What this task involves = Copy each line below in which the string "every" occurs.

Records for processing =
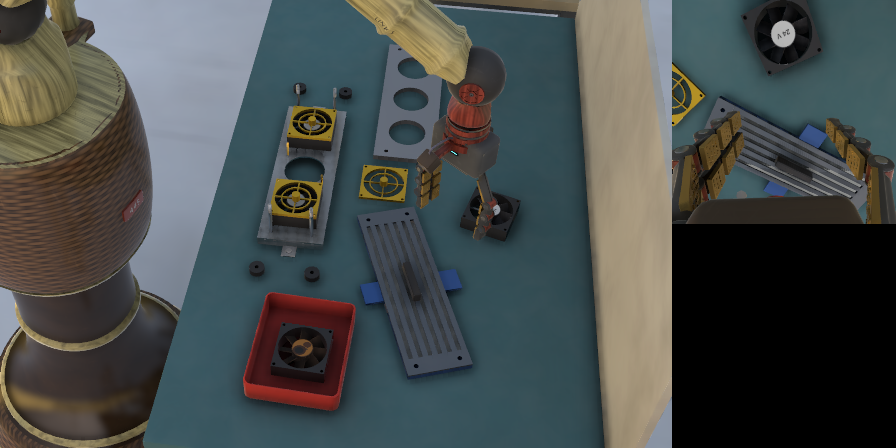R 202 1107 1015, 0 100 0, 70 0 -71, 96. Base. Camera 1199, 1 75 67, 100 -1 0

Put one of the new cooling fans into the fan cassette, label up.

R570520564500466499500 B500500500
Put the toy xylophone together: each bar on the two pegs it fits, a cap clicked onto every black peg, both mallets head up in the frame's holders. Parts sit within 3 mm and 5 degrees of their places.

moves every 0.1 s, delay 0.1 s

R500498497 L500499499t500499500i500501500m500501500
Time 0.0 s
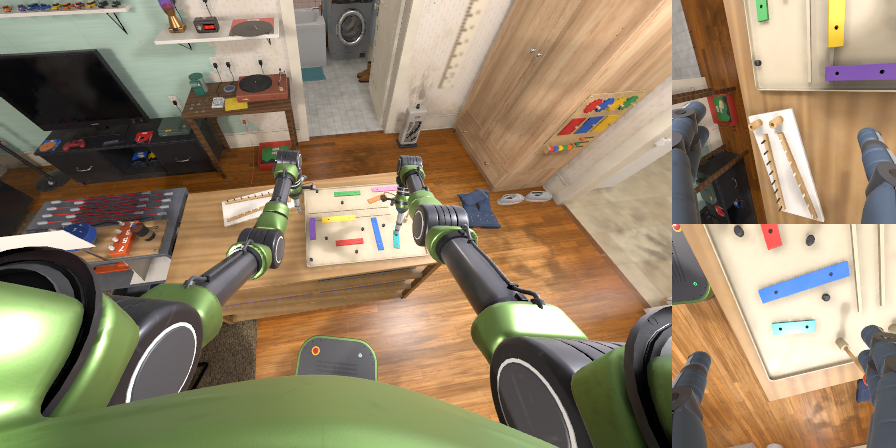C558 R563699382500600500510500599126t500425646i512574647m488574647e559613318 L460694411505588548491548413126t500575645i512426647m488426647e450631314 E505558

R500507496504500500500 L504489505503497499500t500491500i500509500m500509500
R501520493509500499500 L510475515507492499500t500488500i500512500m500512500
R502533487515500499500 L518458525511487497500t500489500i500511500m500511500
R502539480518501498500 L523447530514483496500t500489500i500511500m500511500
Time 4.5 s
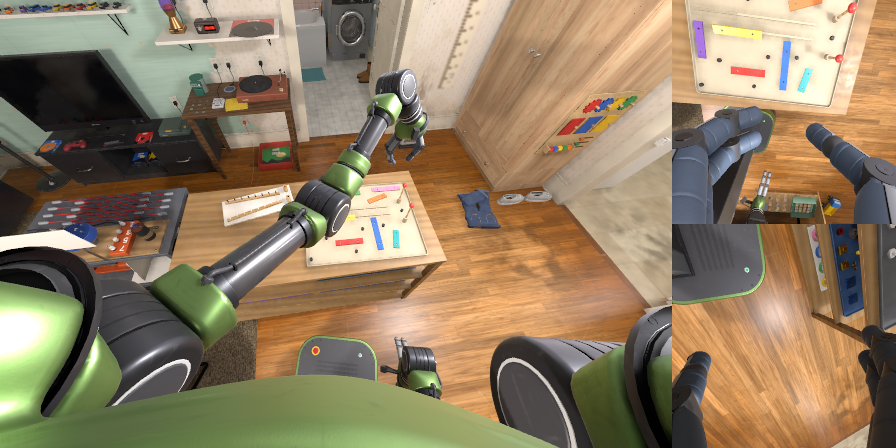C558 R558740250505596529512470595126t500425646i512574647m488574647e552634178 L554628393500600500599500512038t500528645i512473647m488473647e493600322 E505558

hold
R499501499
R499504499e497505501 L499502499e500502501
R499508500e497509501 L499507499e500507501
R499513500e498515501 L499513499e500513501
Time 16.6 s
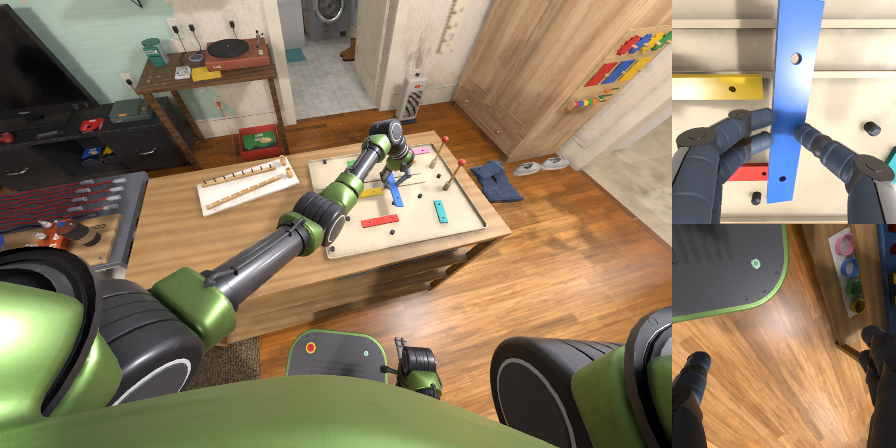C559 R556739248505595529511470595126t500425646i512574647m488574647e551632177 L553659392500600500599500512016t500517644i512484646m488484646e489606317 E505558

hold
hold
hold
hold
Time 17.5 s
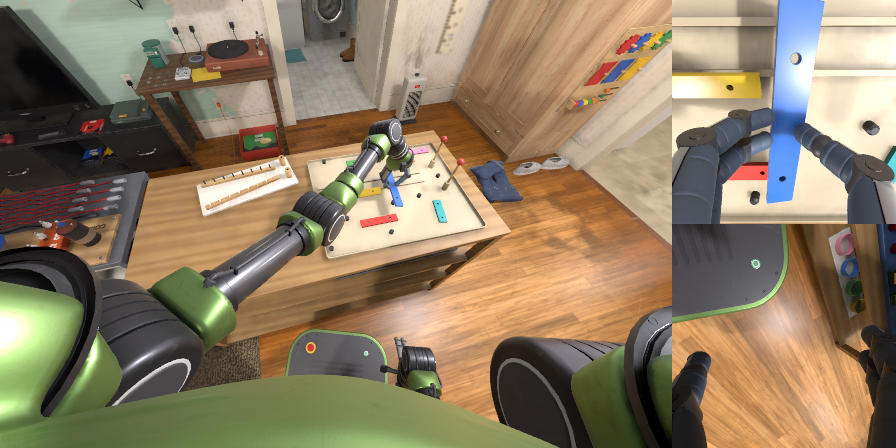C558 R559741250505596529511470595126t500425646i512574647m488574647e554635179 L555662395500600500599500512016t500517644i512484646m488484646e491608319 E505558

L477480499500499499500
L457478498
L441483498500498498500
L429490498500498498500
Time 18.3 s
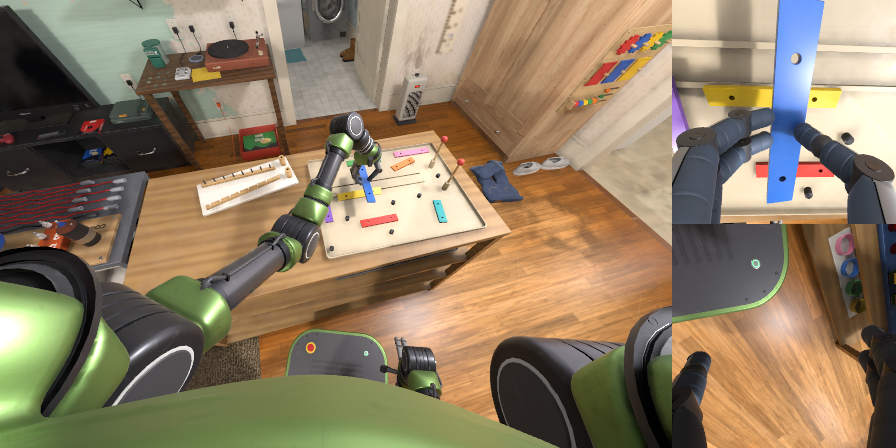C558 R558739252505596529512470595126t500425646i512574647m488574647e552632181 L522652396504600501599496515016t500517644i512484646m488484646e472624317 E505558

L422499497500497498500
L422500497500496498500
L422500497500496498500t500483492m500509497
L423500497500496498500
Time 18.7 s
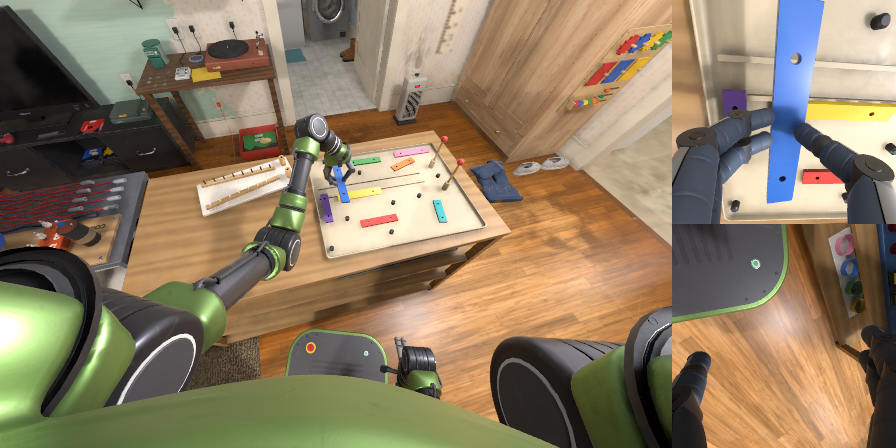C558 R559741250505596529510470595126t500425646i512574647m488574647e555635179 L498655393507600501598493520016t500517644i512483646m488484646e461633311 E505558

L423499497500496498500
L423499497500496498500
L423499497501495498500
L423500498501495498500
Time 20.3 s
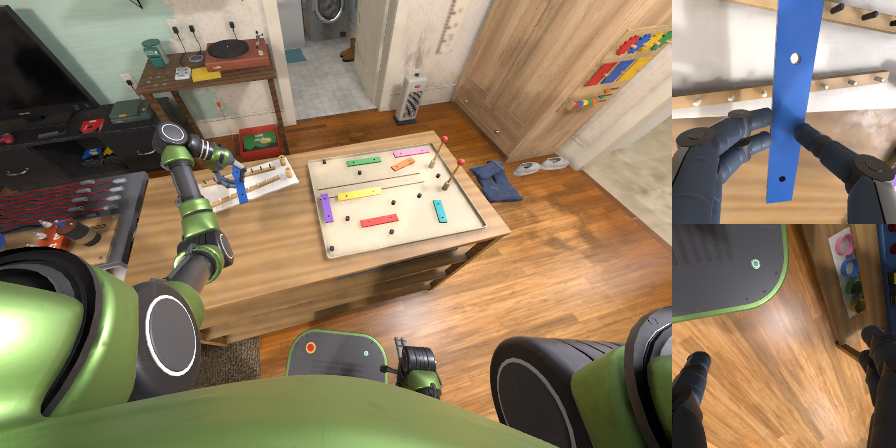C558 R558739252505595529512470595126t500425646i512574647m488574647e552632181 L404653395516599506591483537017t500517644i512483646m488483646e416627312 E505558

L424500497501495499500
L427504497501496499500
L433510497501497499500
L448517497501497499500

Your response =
Put the toy xylophone together: each bar on the two pegs it fits, a cap clicked onto every black peg, both mallets head up in the frame's holders. Parts sit within 3 mm and 5 degrees of their places.
moves every 0.1 s, delay 0.1 s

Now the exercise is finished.